O que você acha que mudou no seu processo de escrita ao longo dos anos? O que você diria a si mesmo se pudesse voltar à escrita de seus primeiros textos?
Nos meus textos antigos havia menos isso que chamam de “voz própria”, e mais reflexos dos autores que eu lia. O exercício constante da escrita ajudou a encontrar a voz. Eu não diria nada ao eu do passado. Ele já tinha problemas demais e pouca maturidade pra conselhos de gente que passou dos trinta.
Que projeto você gostaria de fazer, mas ainda não começou? Que livro você gostaria de ler e ele ainda não existe?

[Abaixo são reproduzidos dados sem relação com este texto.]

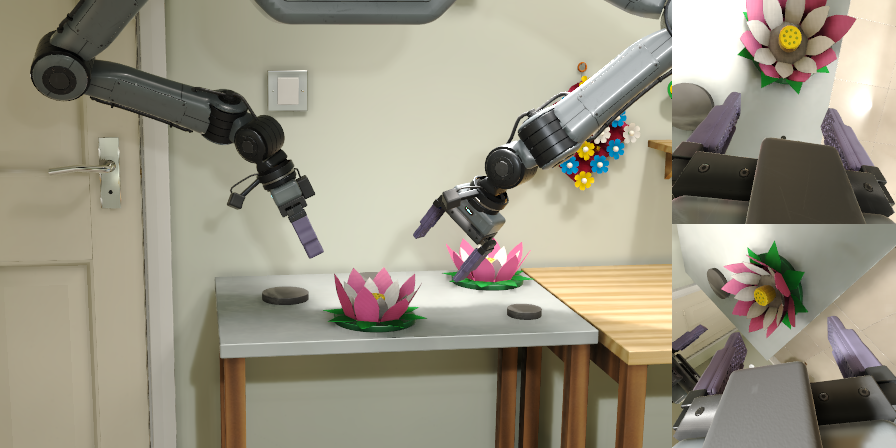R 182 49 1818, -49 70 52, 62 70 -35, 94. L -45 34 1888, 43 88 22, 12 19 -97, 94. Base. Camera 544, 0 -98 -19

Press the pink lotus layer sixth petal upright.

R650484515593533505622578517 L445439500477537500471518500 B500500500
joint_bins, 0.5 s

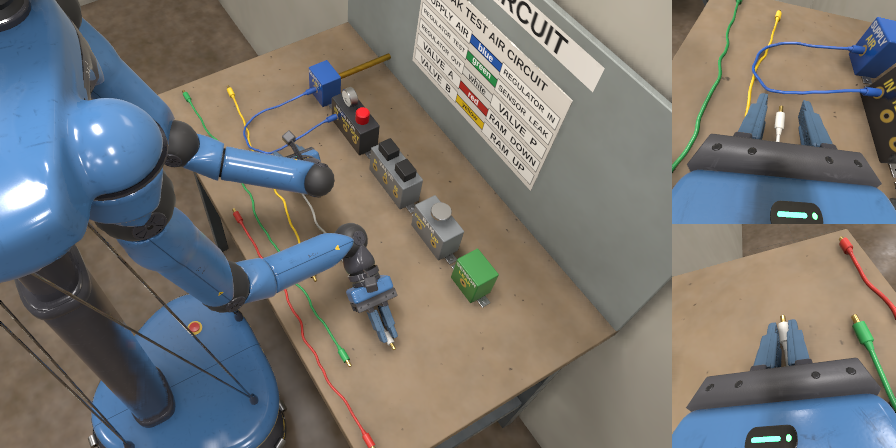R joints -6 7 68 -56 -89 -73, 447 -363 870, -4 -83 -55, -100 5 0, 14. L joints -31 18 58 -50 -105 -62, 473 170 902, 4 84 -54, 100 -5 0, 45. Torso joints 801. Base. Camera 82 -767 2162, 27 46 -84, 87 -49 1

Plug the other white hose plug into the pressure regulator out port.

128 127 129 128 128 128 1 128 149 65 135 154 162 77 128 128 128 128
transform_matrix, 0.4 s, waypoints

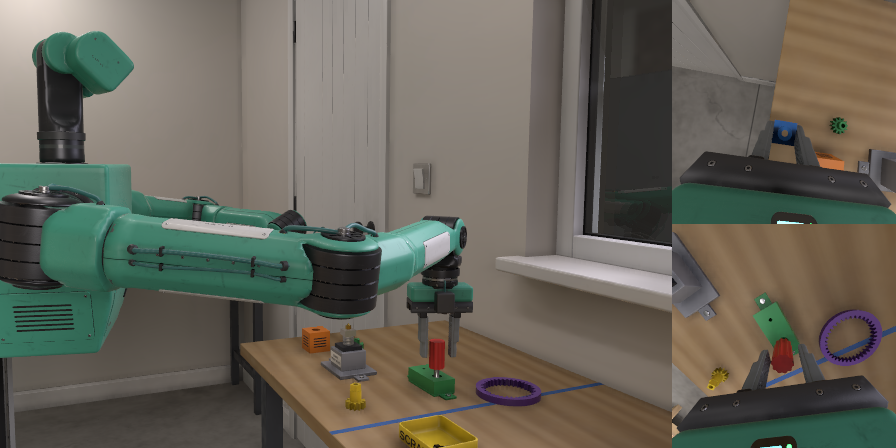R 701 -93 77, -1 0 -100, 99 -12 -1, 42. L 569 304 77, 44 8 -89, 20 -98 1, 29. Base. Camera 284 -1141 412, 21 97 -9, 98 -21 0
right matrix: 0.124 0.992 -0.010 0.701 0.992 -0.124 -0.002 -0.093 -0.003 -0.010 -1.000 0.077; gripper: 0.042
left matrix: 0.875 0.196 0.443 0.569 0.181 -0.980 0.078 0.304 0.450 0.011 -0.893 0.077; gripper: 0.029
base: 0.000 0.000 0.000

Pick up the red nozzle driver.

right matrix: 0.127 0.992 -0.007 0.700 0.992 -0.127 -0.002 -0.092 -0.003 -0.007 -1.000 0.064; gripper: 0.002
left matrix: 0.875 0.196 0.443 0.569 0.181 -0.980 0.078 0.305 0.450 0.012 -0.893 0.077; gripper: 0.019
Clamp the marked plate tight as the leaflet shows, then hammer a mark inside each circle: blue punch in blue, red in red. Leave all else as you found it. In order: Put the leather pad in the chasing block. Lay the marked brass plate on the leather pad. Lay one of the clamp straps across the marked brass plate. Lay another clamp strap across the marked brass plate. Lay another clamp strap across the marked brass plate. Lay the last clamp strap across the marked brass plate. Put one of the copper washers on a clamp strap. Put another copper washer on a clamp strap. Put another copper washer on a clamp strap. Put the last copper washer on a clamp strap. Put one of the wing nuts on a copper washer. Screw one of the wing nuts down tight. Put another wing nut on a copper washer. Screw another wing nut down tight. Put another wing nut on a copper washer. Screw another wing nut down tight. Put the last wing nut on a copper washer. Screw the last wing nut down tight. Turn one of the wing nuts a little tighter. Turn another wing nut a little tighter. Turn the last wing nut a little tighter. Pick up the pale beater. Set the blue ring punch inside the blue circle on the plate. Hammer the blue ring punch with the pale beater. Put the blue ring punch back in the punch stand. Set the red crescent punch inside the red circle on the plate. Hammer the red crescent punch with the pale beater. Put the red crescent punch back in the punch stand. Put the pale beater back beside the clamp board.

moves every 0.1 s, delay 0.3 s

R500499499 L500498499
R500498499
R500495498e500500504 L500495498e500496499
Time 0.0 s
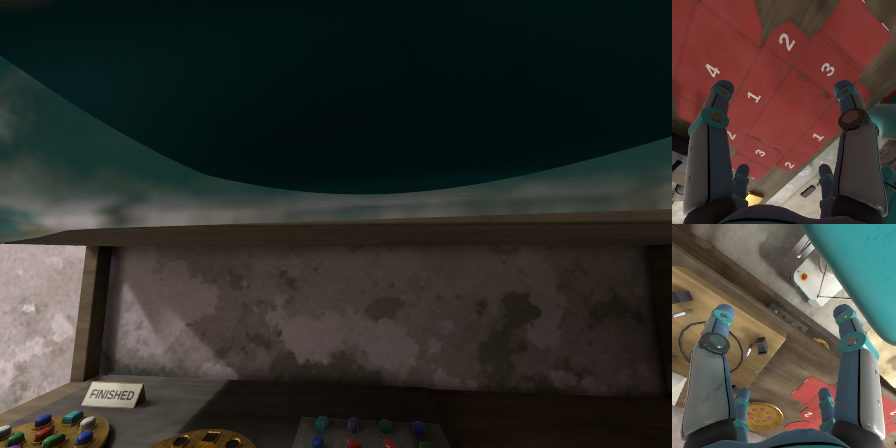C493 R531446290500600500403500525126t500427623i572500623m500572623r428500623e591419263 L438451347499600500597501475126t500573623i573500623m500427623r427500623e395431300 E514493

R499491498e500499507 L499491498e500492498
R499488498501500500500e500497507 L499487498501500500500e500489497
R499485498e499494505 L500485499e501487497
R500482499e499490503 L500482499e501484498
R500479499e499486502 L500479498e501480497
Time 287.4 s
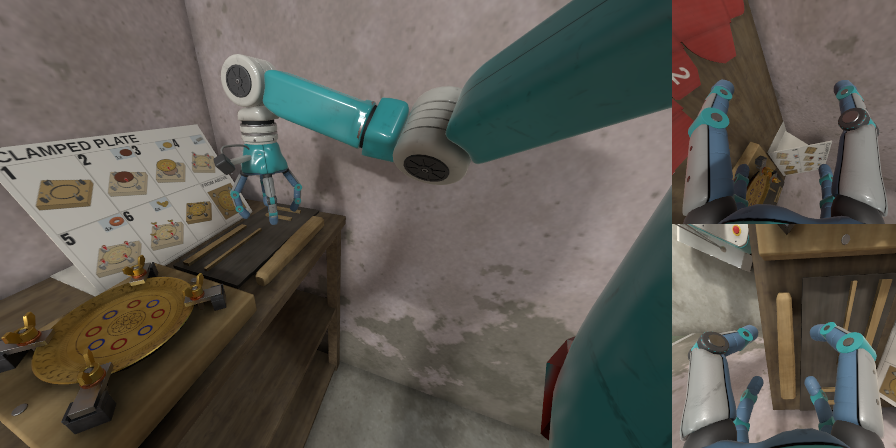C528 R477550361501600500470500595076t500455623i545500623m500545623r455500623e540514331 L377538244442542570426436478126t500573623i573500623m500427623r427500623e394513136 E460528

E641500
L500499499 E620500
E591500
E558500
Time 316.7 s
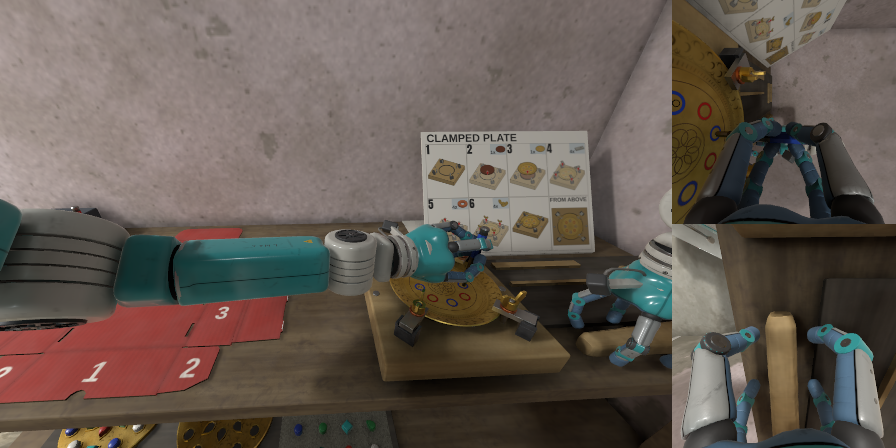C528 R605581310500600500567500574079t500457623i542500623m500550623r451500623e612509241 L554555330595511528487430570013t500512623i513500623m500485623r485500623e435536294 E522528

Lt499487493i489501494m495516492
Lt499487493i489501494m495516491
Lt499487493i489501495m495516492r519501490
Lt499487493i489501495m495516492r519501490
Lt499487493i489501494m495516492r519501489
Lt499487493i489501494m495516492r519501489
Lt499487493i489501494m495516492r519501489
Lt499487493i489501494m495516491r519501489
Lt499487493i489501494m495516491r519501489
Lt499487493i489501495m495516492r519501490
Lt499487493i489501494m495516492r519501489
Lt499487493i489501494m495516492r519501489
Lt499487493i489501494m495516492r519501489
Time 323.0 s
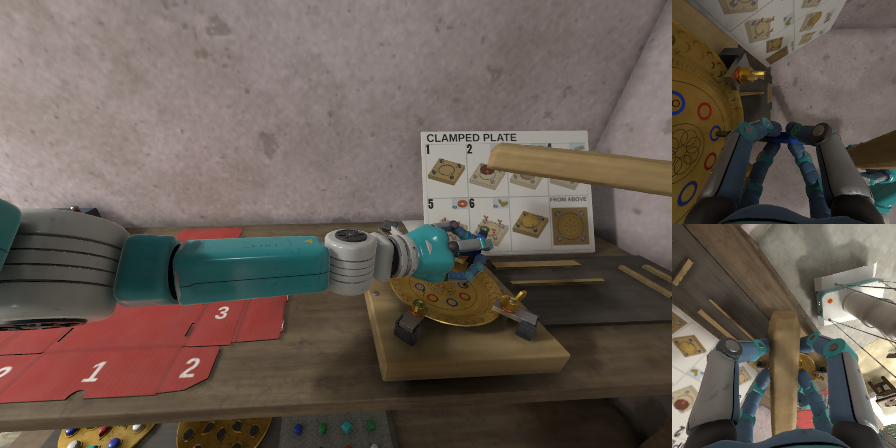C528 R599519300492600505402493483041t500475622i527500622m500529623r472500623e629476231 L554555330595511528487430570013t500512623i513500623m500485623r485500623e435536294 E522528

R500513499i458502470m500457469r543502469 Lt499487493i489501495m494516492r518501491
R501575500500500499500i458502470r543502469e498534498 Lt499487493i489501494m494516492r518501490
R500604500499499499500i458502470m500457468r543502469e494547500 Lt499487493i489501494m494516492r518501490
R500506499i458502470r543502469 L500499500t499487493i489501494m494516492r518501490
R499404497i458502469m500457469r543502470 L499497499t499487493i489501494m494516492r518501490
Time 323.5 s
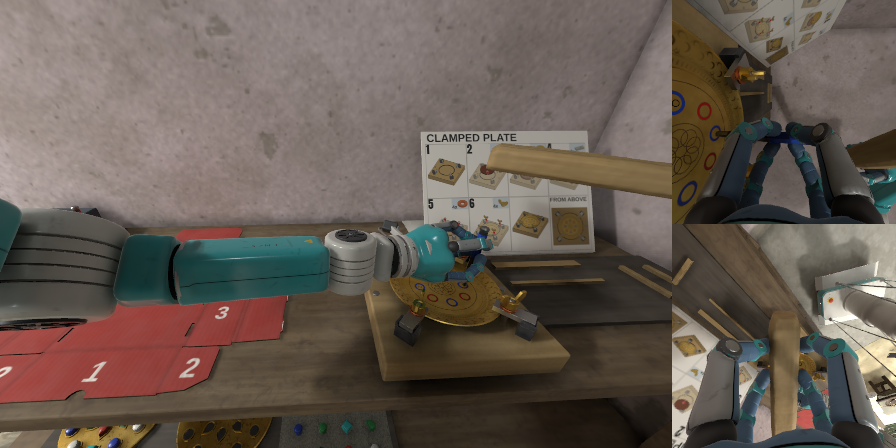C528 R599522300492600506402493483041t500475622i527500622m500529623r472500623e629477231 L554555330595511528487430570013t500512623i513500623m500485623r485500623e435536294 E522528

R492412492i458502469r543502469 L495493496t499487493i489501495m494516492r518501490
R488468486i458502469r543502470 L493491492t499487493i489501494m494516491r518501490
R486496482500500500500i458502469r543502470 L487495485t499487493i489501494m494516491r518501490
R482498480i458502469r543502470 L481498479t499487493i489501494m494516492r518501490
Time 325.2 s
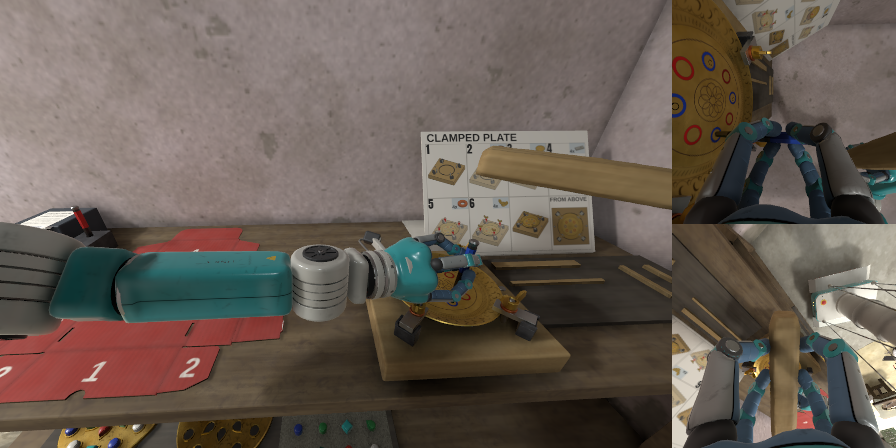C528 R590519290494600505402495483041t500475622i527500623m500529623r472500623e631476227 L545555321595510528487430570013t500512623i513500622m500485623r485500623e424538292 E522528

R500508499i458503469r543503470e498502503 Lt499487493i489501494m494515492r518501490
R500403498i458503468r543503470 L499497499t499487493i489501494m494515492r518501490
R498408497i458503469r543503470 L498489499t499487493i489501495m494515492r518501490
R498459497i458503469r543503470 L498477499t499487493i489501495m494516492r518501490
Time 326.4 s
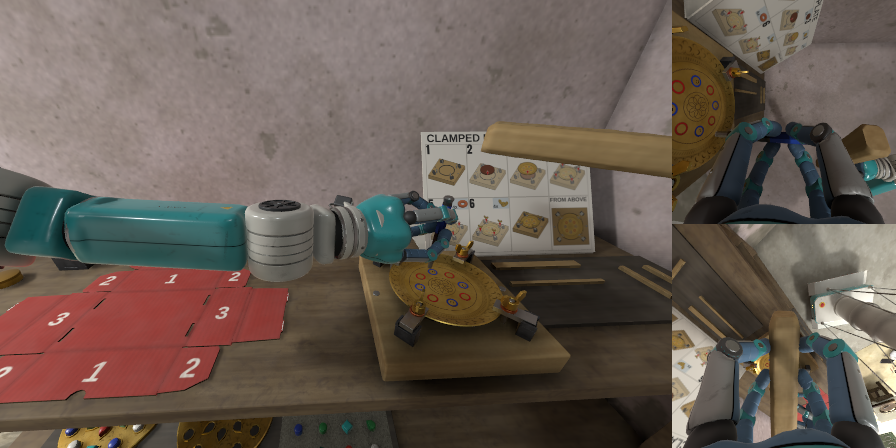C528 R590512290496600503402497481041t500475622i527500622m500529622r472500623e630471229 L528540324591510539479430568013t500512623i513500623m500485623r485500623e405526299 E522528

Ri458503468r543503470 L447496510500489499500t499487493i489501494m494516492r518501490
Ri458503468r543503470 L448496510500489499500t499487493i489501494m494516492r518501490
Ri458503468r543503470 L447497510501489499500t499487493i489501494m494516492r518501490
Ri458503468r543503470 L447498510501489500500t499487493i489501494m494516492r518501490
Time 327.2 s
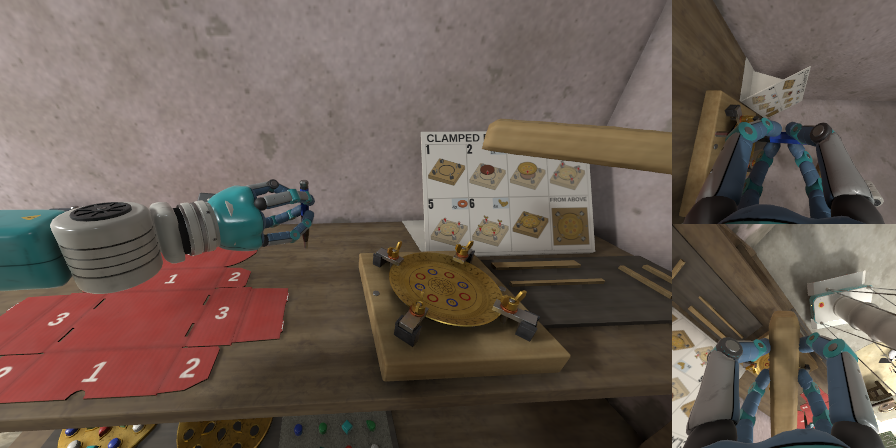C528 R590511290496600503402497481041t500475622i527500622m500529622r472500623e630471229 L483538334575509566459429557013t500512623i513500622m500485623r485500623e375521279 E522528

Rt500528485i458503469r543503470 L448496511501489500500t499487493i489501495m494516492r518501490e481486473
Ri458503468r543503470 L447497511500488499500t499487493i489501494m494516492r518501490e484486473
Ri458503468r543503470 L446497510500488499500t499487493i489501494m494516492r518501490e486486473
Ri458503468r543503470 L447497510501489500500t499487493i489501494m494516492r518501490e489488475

Isso eu só vou descobrir quando: abrir as janelas ao amanhecer ou quebrar um copo não for simplesmente abrir janelas ou quebrar copos. Existe um momento em que a rotina ganha tons, movimento e aura, algo que precisa ser filtrado de alguma forma. É assim que se inicia, no meu caso, o momento de escrever. Provavelmente eu vou abrir pastas e ver até onde cheguei com meus últimos textos. Sempre quero fazer algo diferente do que já criei. Quanto ao livro que não existe. Ele nunca vai existir, é a teimosia em tentar torna-lo real que vai mover o ato de criar.